Mindis controls the starting distance of weigthed LD used for exponential fitting. This parameter should be properly set according to the marker density. Small Mindis requires dense markers.
Maxdis controls the upboundary of the distance between two markers used for exponential fitting. Maxdis should be smaller than the shortest chromosome used for inference. Binsize controls the stepwise distance for calculating the average of weighted LD. Small Binsize requires dense markers.
Iter controls the number of Iteration to get the accurate fitting results. We suggest to use the default value.
Jackknife is used for calculating the significance of the admixture signals. For a quick scan of the data, you can put off Jackknife.
Num_threads controls the number of threads used globally, this value is no bigger than the number of the chromosomes used for inference.

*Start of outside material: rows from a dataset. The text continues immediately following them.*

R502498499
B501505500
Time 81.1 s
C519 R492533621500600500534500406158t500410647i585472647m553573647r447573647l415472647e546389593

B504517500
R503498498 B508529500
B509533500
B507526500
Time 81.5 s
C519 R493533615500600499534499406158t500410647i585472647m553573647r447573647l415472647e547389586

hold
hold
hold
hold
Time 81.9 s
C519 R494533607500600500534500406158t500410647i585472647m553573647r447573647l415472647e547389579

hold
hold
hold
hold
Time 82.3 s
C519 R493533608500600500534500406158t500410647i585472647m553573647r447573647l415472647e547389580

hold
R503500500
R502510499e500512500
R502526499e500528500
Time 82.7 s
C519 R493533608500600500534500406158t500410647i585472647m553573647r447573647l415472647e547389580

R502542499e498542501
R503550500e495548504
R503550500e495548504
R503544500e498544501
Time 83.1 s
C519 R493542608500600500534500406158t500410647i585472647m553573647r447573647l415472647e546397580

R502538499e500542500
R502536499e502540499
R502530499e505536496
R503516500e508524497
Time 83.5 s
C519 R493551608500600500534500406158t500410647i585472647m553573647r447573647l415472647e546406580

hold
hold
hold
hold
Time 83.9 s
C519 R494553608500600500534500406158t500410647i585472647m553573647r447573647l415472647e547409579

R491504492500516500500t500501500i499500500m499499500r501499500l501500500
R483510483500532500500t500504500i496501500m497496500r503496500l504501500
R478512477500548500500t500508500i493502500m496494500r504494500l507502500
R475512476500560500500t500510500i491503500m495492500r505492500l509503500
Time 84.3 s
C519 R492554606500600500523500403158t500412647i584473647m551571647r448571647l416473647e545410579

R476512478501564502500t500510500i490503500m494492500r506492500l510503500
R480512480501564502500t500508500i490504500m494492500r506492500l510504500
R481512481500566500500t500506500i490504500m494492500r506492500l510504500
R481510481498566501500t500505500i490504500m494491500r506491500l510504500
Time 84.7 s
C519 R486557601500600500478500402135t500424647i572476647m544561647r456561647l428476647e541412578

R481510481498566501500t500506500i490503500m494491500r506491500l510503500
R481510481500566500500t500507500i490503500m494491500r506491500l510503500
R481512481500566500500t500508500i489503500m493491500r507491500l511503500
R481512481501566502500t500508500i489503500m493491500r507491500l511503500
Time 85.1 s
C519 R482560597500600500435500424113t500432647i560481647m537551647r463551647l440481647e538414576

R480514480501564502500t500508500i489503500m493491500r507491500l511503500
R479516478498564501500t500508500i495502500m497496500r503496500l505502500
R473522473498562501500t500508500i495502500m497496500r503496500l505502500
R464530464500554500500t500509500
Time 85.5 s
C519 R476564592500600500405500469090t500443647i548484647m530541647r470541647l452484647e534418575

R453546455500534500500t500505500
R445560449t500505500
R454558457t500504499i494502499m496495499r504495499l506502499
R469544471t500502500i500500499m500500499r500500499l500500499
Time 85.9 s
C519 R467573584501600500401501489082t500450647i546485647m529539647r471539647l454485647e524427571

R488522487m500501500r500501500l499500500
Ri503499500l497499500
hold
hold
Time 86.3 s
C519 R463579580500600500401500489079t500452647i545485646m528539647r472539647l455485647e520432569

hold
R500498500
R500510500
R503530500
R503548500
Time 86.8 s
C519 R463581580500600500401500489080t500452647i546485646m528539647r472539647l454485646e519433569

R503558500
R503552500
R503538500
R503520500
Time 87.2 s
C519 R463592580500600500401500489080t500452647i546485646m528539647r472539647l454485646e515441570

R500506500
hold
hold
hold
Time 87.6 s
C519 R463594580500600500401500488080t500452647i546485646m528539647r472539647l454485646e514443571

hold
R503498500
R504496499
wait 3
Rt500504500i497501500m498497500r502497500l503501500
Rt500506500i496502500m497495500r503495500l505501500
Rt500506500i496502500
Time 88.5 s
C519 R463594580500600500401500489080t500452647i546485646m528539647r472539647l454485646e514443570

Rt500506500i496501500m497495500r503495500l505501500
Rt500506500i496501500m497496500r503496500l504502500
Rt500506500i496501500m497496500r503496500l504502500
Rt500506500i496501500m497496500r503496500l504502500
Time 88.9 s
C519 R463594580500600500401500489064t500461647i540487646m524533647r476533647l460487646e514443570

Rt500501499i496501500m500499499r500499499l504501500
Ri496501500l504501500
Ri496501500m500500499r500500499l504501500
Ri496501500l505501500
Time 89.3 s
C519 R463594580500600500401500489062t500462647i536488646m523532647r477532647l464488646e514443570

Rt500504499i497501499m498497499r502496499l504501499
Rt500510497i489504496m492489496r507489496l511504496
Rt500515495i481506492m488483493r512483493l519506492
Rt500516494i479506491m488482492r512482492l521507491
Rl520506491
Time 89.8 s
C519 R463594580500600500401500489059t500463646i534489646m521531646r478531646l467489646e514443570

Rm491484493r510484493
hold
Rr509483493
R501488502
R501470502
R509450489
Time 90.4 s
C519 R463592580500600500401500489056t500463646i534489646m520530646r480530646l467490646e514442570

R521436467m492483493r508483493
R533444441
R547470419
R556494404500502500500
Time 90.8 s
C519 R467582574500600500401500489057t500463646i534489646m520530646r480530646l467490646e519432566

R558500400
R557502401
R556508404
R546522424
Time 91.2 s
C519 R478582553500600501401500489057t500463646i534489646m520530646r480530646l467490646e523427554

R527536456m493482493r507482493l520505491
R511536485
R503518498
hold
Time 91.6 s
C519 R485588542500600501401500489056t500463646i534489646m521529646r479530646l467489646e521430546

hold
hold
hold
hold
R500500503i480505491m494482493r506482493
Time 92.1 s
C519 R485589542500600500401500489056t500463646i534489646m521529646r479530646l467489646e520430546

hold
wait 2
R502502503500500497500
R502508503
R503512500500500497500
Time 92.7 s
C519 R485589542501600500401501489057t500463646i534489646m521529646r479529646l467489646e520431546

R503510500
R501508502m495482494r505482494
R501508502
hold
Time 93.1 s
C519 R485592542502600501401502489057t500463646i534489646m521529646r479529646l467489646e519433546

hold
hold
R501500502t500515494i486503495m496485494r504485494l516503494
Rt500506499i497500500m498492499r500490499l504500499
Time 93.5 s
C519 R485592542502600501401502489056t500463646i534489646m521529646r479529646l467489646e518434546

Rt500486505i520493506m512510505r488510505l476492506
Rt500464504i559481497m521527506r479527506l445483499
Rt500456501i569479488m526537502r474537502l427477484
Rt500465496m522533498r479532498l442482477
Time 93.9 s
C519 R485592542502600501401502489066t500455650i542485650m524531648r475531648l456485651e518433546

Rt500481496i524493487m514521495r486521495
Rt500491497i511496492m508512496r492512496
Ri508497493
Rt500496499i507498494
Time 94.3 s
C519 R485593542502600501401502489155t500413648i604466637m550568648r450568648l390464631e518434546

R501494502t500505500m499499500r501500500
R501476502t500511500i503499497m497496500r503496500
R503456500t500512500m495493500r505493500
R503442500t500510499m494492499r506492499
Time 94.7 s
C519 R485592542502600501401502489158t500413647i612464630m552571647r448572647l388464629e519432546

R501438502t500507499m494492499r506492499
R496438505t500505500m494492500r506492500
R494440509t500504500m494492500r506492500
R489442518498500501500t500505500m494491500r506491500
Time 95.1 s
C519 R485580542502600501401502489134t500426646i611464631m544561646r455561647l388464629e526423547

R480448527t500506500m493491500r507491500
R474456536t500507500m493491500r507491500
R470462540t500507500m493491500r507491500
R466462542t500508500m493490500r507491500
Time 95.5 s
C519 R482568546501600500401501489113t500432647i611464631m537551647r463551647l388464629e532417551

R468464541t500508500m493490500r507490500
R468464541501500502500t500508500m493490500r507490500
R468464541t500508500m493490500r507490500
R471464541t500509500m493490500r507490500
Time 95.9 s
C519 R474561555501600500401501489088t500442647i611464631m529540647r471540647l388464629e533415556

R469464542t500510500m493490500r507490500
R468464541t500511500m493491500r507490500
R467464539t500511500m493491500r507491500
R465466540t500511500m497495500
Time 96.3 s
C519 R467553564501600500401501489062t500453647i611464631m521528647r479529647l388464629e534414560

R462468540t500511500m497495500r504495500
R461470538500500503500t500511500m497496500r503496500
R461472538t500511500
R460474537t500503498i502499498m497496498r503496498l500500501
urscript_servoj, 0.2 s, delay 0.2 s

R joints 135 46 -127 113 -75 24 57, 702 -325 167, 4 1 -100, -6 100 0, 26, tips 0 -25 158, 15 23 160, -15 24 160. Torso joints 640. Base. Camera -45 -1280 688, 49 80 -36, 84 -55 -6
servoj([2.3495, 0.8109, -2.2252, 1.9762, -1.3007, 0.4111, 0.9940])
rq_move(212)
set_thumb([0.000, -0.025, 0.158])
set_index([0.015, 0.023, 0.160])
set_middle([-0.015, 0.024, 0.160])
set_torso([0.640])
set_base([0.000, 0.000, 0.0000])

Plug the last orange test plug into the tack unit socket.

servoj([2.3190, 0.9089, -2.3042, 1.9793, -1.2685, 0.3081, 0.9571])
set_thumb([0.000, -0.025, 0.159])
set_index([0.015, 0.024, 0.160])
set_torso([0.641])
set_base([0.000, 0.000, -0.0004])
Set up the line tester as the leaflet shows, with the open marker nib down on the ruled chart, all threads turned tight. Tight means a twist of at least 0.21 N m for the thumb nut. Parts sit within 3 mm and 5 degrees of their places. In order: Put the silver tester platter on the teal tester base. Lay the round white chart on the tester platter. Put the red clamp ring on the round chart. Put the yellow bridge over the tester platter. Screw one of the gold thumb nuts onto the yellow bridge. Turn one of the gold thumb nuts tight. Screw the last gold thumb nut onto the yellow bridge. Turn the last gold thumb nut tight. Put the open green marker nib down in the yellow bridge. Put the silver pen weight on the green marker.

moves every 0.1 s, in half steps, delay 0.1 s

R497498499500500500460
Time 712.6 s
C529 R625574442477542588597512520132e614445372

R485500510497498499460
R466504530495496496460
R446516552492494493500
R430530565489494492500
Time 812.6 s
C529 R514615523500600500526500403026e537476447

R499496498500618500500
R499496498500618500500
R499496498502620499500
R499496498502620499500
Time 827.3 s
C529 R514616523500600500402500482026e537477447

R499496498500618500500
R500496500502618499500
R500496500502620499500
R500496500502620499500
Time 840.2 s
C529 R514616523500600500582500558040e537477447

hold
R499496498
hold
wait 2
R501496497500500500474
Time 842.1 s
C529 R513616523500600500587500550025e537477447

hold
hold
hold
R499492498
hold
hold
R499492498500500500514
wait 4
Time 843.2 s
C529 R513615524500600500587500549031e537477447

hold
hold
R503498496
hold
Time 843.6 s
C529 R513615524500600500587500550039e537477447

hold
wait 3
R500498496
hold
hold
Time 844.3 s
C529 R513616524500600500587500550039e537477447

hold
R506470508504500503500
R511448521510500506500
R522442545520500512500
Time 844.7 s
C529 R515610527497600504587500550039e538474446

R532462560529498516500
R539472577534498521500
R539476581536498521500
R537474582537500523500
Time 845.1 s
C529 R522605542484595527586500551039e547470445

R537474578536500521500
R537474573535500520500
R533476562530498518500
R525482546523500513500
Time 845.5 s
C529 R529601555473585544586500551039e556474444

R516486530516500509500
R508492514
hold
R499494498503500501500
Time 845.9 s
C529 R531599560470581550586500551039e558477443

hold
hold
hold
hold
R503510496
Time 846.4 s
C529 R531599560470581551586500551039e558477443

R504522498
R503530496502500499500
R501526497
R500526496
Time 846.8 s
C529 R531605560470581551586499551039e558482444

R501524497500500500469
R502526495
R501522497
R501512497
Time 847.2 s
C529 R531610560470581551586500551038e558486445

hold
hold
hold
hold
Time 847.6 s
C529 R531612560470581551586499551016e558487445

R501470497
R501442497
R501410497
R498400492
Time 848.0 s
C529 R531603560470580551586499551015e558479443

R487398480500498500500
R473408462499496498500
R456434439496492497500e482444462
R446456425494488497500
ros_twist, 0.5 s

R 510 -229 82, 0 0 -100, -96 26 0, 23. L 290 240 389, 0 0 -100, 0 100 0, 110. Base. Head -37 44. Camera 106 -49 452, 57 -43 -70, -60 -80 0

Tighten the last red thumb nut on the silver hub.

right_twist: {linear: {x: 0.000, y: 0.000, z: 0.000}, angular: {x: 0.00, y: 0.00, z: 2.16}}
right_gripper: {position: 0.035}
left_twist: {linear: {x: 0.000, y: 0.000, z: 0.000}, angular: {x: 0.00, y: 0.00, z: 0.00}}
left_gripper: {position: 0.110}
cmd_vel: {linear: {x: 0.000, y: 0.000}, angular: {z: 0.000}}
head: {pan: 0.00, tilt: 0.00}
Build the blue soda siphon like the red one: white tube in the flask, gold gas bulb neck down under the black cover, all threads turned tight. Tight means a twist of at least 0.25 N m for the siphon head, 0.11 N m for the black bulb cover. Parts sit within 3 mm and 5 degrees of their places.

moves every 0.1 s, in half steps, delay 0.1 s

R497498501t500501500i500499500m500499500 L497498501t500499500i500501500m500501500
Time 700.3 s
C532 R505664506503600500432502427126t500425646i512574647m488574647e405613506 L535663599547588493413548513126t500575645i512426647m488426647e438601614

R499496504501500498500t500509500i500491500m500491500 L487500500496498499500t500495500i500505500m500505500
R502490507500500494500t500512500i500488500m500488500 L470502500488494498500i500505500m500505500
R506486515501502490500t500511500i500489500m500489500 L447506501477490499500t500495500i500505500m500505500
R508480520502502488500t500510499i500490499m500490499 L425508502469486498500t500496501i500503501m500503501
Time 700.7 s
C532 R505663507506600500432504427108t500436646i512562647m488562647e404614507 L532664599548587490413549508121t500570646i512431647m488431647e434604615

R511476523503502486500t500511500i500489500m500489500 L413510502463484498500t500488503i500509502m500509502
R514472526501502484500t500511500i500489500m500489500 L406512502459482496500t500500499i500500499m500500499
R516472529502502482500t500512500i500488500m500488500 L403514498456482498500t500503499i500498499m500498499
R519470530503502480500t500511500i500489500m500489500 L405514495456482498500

Num_threads_wld controls the number of threads used for calculating weighted LD, which is specified for the memory control when dealling NGS data. If you have large memory(>128G for each fitting process) or you should set it to a small value, say 3.
If you use iMAAPs in your research, please cite
Zhou Y, Yuan K, Yu Y, Ni X, Xie P, Xing EP, Xu S. Inference of multiple-wave population admixture by modeling decay of linkage disequilibrium with polynomial functions. Heredity (Edinb). 2017 May;118(5):503-510. doi: 10.1038/hdy.2017.5. Epub 2017 Feb 15. PMID: 28198814; PMCID: PMC5564381.